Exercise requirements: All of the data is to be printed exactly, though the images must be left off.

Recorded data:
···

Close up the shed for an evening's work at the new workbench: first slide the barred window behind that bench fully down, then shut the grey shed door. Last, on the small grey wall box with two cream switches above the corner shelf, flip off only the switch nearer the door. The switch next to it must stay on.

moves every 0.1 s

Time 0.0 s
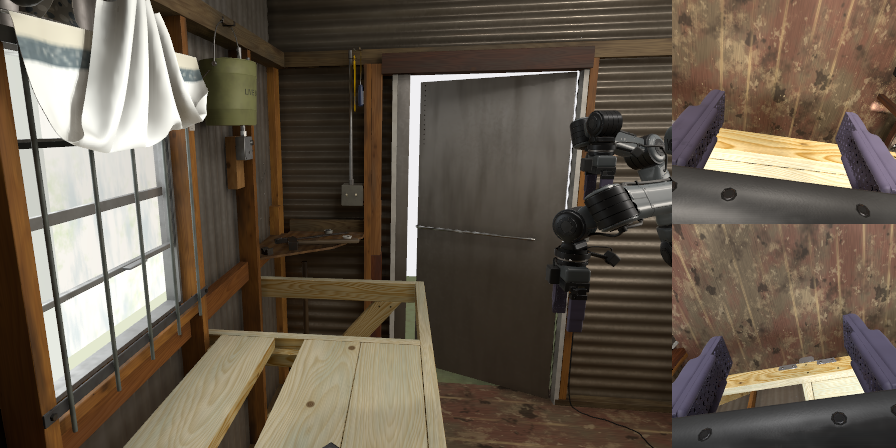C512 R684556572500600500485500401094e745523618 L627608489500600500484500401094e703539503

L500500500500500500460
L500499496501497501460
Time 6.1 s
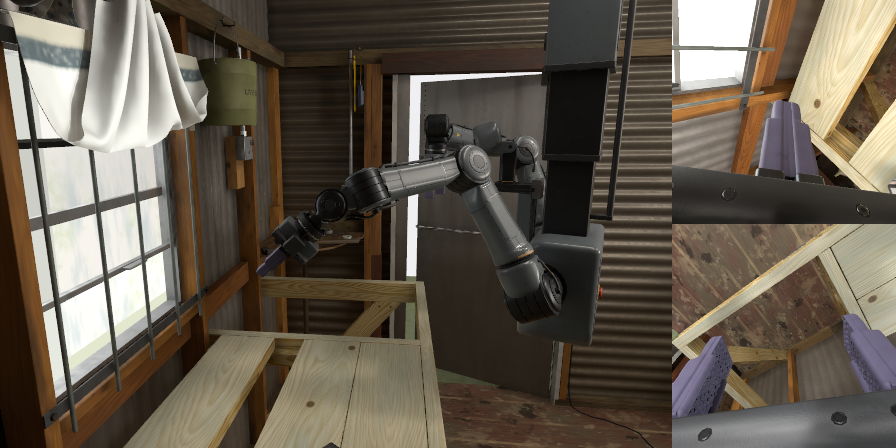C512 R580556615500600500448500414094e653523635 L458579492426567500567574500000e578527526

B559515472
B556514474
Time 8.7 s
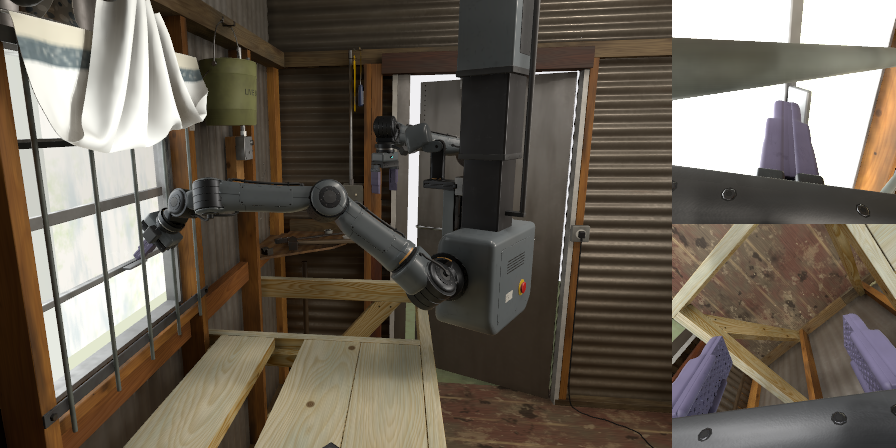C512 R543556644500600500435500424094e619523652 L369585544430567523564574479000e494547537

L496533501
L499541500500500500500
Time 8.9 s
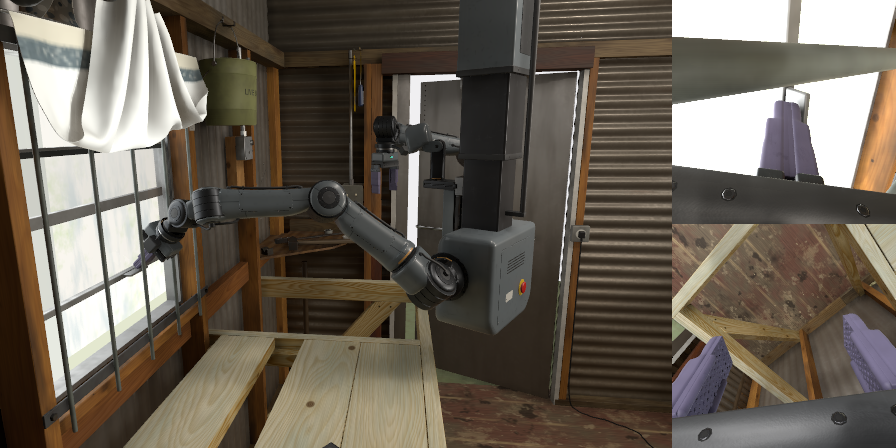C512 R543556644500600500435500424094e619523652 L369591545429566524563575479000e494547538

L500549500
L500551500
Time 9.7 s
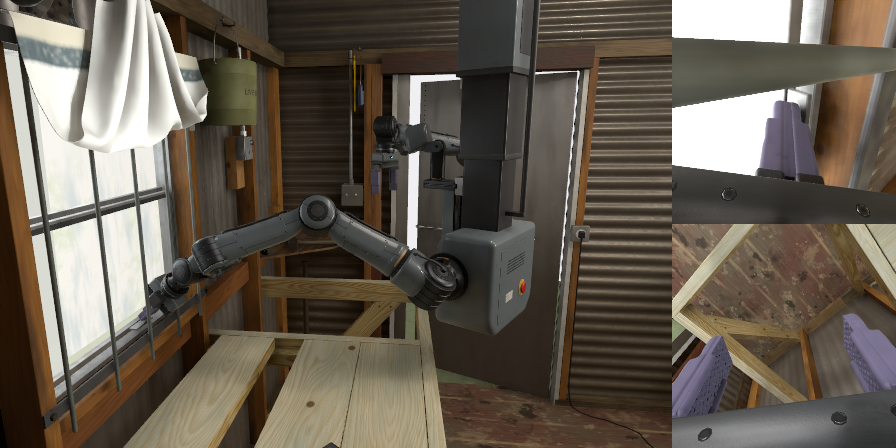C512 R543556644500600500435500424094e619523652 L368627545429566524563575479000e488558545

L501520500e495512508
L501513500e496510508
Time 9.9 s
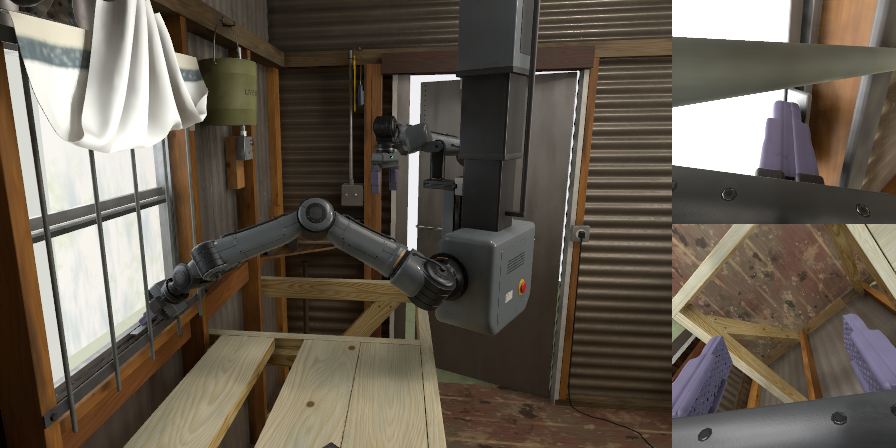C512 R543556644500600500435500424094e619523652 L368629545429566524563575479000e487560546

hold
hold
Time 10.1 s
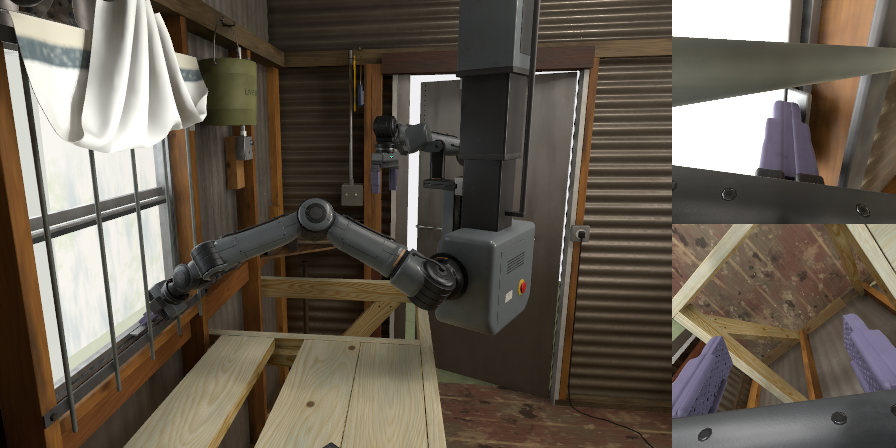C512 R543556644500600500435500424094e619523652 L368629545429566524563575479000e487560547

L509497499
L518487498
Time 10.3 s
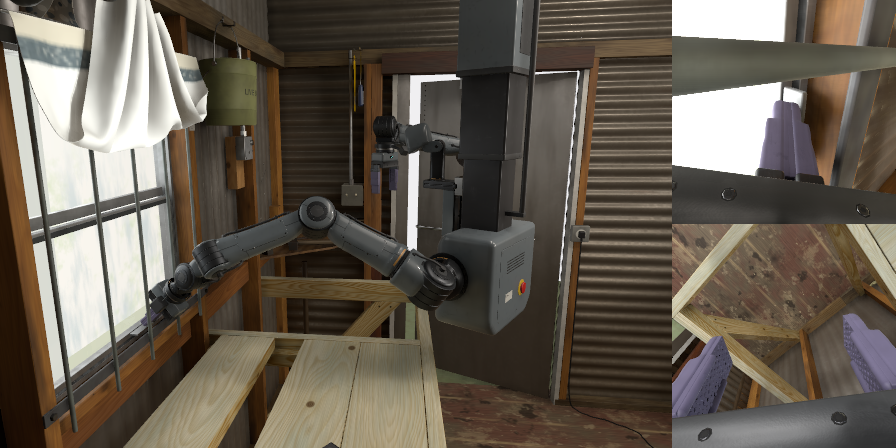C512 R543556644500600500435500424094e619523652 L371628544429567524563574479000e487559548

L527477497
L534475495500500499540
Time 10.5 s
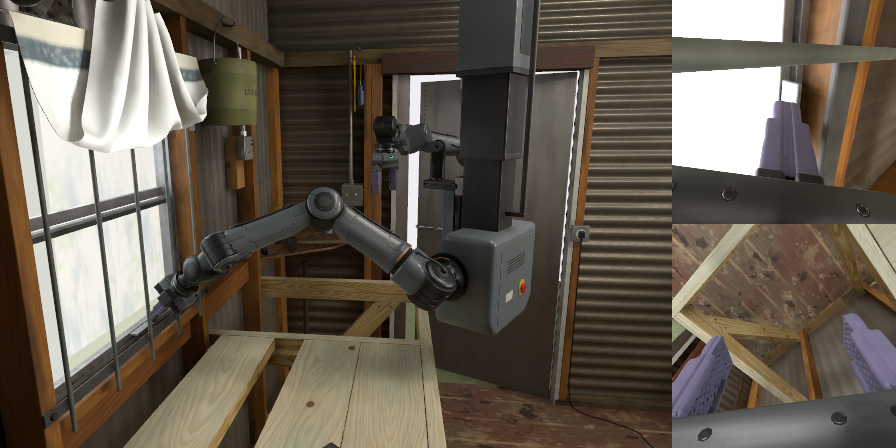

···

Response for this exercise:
Close up the shed for an evening's work at the new workbench: first slide the barred window behind that bench fully down, then shut the grey shed door. Last, on the small grey wall box with two cream switches above the corner shelf, flip off only the switch nearer the door. The switch next to it must stay on.

moves every 0.1 s

Time 0.0 s
C512 R684556572500600500485500401094e745523618 L627608489500600500484500401094e703539503

L500500500500500500460
L500499496501497501460
Time 6.1 s
C512 R580556615500600500448500414094e653523635 L458579492426567500567574500000e578527526

B559515472
B556514474
Time 8.7 s
C512 R543556644500600500435500424094e619523652 L369585544430567523564574479000e494547537

L496533501
L499541500500500500500
Time 8.9 s
C512 R543556644500600500435500424094e619523652 L369591545429566524563575479000e494547538

L500549500
L500551500
Time 9.7 s
C512 R543556644500600500435500424094e619523652 L368627545429566524563575479000e488558545

L501520500e495512508
L501513500e496510508
Time 9.9 s
C512 R543556644500600500435500424094e619523652 L368629545429566524563575479000e487560546

hold
hold
Time 10.1 s
C512 R543556644500600500435500424094e619523652 L368629545429566524563575479000e487560547

L509497499
L518487498
Time 10.3 s
C512 R543556644500600500435500424094e619523652 L371628544429567524563574479000e487559548

L527477497
L534475495500500499540
Time 10.5 s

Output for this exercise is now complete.